M. Raymond Courvoisier, président de la Cour de cassation;

M. Philippe Thélin, président du Tribunal administratif;

Mme Claude-Nicole Nardin, présidente du Tribunal de première instance;

M. Stéphane Esposito, président des juges d'instruction;

M. Raphaël Martin, président de la Commission de surveillance des offices des poursuites et faillites;

Mme Anne-Françoise Comte Fontana, présidente du Tribunal de la jeunesse;

M. Thierry Wuarin, président du Tribunal tutélaire et justice de paix;

M. Pierre-Yves Demeule, président de la juridiction des Prud'hommes;

M. Serge Gobat, chef du commissariat;

M. Christian Coquoz, chef de la police;

M. Urs Rechsteiner, chef de la police judiciaire.
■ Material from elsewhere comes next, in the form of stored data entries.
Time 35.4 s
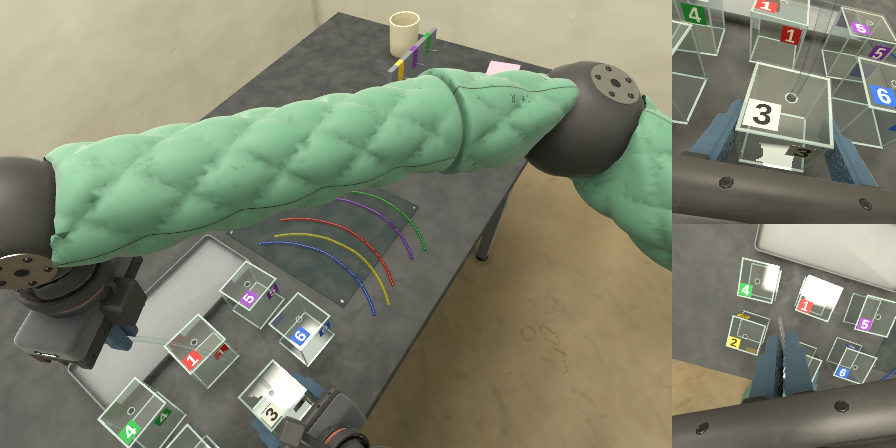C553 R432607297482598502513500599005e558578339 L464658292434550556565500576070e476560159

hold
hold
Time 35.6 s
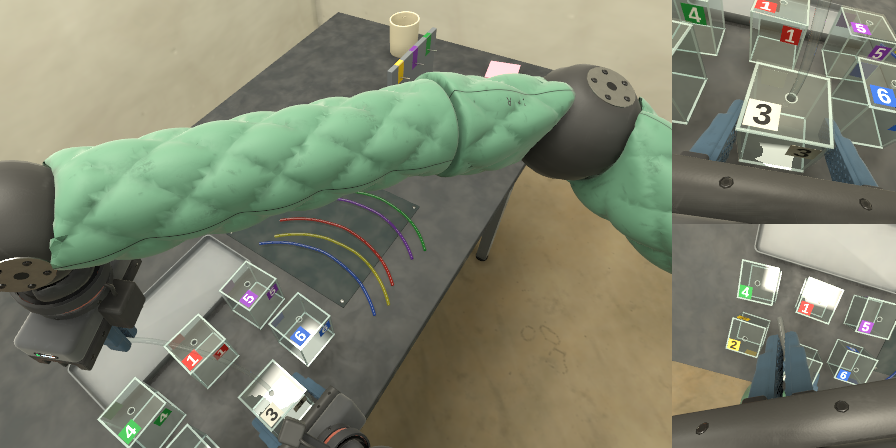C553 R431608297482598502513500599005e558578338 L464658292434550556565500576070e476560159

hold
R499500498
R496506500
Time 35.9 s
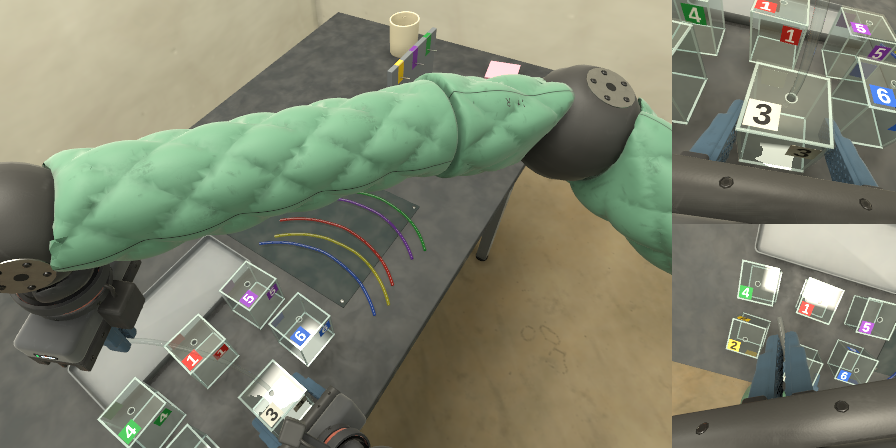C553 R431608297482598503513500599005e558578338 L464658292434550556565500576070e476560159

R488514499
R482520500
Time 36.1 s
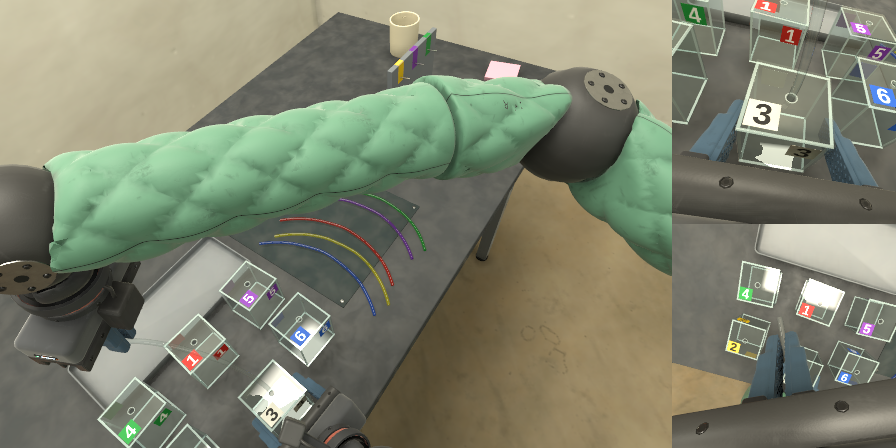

(Pendant l'entrée du Conseil d'Etat et jusqu'à ce que toutes les personnes prenant place sur le podium soient installées, M. François Delor, organiste, et M. Christophe Héritier, trompettiste, jouent un extrait de "Watermusic" de Georg Friedrich Haendel.)

Exhortation

Le président. Je prie l'assistance de bien vouloir se lever.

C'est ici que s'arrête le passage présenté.